Figure 1 shows XRD patterns of the Zn/Sn-x-GaN films deposited at 400 °C with Zn x SnGaN targets at (a) x = 0, (b) x = 0.03, (c) x = 0.06, and (d) x = 0.09. XRD results indicated that all Zn/Sn-x-GaN films grown on Si (100) substrates were polycrystalline and had a wurtzite structure with a preferential growth orientation from the (\( 10\bar{1}0 \)) plane. The other weak diffraction peaks were contributed from the (0002), (\( 10\bar{1}1 \)), (\( 11\overline{2} 0 \)), (\( 20\overline{2} 0 \)), (\( 11\overline{2} 2 \)), and (\( 20\overline{2} 1 \)) planes, all indicated in Fig. 1 with different symbols. There were no other second phases detected. Lattice constant of a was not changed with the Zn addition in Zn/Sn-x-GaN films, but c and the unit-cell volume of Zn/Sn-x-GaN films slightly increased. The c values were 5.17, 5.19, 5.20, and 5.23 Å and the values of unit-cell volume were 45.67, 46.28, 46.52, and 46.88 Å3 for Zn/Sn-x-GaN films at x = 0, 0.03, 0.06, and 0.09, respectively. As Zn of 0.88 Å and Sn of 0.83 Å have the larger ionic sizes than Ga of 0.76 Å, the substitution of Ga with Zn and Sn is expected to expand the unit cell. The full-width-half-maximum (FWHM) values of the (\( 10\bar{1}0 \)) peak in terms of the 2θ value increased with the Zn incorporation, and they were 0.34°, 0.43°, 0.46°, and 0.59°. The FWHM values increased with the Zn incorporation, indicating the Zn addition degraded the film crystallinity. Based upon the Scherrer’s equation of D = Kλ/β cos θ, where D is the crystallite size, K a constant of 0.9, λ the X-ray wavelength, (β) the line broadening at FWHM, and (θ) the diffraction angle, the crystallite sizes were 24.3, 19.2, 17.9, and 14.0 nm. Table 2 lists all the derived data from the XRD measurement.

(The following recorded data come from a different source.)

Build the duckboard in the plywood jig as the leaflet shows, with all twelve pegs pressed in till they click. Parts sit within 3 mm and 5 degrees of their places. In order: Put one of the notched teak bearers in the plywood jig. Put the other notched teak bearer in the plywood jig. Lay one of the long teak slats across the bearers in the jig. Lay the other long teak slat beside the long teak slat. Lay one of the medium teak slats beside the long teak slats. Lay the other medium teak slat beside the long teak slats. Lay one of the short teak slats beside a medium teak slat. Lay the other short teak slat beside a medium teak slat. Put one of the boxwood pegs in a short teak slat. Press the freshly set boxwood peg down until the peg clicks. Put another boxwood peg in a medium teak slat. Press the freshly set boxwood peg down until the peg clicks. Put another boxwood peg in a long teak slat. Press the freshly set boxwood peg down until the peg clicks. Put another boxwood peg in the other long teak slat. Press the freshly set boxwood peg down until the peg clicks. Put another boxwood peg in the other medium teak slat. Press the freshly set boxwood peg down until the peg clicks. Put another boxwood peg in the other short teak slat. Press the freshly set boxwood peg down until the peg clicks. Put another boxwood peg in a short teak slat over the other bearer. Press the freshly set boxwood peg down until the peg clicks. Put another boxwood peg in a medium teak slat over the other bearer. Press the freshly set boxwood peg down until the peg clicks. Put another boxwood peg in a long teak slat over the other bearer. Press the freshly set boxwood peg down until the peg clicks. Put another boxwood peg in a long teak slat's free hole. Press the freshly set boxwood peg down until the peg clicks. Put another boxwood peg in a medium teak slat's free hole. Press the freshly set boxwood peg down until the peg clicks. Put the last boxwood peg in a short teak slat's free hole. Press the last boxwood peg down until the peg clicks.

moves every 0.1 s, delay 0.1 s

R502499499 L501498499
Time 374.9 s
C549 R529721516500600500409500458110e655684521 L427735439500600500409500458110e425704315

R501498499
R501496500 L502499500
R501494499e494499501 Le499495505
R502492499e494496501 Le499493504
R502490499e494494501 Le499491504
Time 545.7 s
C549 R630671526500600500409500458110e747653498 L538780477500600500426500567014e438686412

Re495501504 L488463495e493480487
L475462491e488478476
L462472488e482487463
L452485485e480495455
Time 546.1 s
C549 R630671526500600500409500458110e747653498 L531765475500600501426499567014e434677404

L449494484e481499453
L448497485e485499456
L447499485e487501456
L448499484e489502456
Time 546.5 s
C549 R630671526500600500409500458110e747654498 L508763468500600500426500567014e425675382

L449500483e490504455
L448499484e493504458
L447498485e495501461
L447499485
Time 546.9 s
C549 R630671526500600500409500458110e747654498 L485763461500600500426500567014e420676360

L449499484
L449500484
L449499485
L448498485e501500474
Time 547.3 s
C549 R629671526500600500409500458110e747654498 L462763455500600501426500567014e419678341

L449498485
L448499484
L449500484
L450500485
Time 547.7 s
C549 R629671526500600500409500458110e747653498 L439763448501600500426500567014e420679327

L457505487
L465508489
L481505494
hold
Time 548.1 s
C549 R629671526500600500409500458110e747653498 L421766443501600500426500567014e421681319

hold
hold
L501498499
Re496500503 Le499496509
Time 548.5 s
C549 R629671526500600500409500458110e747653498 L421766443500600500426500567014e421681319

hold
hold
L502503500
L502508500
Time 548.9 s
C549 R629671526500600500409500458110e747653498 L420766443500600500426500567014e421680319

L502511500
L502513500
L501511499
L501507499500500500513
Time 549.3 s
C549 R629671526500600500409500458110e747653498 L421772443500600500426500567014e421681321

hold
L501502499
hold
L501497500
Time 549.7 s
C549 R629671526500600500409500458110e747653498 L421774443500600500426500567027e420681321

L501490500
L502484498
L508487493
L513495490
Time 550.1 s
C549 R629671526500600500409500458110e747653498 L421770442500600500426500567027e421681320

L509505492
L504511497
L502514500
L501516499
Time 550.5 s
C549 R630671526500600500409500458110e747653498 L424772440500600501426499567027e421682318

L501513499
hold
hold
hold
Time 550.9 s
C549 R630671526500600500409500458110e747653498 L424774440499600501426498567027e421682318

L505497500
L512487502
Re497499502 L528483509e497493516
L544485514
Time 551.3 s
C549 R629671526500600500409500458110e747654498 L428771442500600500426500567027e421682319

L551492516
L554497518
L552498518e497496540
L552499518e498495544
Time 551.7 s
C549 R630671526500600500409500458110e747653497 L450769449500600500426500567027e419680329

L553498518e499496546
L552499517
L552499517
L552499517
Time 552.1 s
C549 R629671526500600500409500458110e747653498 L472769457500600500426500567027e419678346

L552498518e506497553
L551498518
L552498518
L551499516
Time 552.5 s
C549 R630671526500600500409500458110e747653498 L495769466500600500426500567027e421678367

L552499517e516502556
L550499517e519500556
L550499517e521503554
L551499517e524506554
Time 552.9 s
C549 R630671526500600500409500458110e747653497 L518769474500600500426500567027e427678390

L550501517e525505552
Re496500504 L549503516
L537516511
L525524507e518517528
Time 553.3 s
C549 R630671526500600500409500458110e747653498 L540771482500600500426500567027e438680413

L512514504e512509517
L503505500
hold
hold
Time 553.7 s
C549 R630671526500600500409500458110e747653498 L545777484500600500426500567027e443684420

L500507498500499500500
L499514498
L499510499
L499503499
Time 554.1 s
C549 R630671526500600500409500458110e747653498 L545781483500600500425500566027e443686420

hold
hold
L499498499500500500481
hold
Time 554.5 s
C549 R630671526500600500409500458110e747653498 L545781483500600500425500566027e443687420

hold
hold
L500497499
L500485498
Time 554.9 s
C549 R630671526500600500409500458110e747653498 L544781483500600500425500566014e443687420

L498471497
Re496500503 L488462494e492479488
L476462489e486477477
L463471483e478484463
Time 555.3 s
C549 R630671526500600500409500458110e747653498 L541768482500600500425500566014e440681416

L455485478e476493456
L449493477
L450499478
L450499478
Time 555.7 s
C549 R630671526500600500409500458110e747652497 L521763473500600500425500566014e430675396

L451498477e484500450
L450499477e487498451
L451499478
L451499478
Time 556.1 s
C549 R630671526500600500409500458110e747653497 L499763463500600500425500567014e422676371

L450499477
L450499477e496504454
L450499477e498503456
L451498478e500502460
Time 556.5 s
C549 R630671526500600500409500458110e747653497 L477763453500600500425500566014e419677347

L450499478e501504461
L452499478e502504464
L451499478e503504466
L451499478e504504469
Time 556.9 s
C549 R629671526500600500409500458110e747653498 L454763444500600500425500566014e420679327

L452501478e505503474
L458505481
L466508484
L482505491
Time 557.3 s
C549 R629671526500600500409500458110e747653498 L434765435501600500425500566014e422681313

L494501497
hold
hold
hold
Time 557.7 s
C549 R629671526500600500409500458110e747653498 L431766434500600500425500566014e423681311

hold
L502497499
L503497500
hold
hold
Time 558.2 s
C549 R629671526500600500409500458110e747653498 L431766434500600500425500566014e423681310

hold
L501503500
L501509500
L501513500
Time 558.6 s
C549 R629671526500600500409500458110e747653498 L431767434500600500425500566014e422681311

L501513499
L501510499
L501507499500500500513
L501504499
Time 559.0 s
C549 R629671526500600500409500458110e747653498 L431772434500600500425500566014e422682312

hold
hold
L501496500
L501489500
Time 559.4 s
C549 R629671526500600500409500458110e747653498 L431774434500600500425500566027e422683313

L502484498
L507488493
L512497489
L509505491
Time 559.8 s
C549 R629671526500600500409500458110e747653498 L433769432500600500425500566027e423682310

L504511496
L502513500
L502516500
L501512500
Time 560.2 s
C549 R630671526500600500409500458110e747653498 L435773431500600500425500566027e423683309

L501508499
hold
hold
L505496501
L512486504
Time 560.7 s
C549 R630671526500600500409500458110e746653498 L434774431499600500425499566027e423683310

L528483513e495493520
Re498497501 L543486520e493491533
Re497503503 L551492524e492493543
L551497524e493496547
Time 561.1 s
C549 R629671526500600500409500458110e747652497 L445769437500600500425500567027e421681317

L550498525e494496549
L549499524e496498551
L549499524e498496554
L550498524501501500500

XRD patterns of Zn/Sn-x-GaN films deposited at 400 °C with Zn x SnGaN targets at a x = 0, b x = 0.03, c x = 0.06, and d x = 0.09
Figure 2 shows SEM surface images of Zn/Sn-x-GaN films deposited at 400 °C with Zn x SnGaN targets at (a) x = 0, (b) x = 0.03, (c) x = 0.06, and (d) x = 0.09. Zn/Sn-x-GaN films were dense and had a good contact with the Si substrate. The film/substrate interface did not show cracks. From the insets in each image, Zn/Sn-x-GaN films had the close thickness of ~ 1.0 μm or ~ 33 nm/min in growth rate. The film growth rate did not change with the Zn content in target. From the cross-sectional images, there were no characteristic cracking traces. The images also reveal the grain size reduction with the increase at the Zn content in Zn/Sn-x-GaN films, which is consistent with the data derived from the Scherrer’s equation.
SEM surface images of Zn/Sn-x-GaN films deposited at 400 °C with Zn x SnGaN targets at a x = 0, b x = 0.03, c x = 0.06, and d x = 0.09
The AFM morphologies of Zn/Sn-GaN films after scanning on the 5 × 5 μm2 dimension are shown in Fig. 3. The root-mean-square (Rms) roughness values of Zn/Sn-x-GaN films decreased from 3.39, 3.06, 2.90 to 1.43 nm as films deposited with Zn x SnGaN targets increased its Zn content from x = 0, 0.03, 0.06 to 0.09. The Zn addition apparently improved the surface roughness of the Zn/Sn-x-GaN films. As the films from targets of different Zn contents had the close growth rates, the great improvement in surface roughness was not caused by the change in growth rate but the Zn dopant effect on growth kinetics to make the grains finer due to the enhanced solid solutioning to retard the grain growth. The finer grains have its behavior toward the glassy phase with nanodomains, which lead to the smoother film surface.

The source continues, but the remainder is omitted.